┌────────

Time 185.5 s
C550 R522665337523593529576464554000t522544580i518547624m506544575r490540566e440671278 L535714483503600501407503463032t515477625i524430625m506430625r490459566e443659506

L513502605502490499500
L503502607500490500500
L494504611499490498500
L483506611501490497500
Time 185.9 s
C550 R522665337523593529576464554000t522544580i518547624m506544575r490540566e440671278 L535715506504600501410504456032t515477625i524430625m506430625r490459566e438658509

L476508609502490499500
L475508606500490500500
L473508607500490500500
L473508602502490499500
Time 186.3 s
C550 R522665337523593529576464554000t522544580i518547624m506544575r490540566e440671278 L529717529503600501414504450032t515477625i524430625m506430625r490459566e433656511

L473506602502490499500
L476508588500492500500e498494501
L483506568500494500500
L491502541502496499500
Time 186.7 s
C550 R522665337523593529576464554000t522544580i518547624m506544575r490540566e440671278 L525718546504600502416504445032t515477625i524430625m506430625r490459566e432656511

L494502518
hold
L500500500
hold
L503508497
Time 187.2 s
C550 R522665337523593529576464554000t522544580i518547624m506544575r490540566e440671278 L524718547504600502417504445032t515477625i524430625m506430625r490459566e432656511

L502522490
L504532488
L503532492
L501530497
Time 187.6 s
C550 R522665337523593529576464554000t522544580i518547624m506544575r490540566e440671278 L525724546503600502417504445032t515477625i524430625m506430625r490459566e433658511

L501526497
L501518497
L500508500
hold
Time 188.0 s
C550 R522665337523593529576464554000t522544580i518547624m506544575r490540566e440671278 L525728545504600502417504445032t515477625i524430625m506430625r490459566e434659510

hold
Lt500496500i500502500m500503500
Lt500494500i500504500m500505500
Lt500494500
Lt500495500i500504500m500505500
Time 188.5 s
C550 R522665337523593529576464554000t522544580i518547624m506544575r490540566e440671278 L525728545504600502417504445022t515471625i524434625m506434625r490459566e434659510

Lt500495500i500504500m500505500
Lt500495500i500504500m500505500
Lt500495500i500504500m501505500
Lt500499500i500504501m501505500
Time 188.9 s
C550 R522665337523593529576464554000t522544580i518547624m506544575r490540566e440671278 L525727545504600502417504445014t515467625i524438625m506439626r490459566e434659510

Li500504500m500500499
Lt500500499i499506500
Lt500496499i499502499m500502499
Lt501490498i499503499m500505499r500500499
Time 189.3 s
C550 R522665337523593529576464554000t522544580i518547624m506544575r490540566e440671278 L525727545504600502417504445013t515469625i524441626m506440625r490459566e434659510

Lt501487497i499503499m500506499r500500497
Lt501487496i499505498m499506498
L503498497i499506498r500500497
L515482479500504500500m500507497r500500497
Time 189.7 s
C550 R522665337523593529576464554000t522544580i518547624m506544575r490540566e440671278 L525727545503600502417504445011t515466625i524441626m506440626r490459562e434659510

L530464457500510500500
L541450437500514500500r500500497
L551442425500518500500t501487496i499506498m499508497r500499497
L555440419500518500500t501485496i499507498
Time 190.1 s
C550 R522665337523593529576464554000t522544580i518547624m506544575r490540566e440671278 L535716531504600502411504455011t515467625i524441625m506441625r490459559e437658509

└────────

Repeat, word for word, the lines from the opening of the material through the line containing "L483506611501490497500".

Time 185.5 s
C550 R522665337523593529576464554000t522544580i518547624m506544575r490540566e440671278 L535714483503600501407503463032t515477625i524430625m506430625r490459566e443659506

L513502605502490499500
L503502607500490500500
L494504611499490498500
L483506611501490497500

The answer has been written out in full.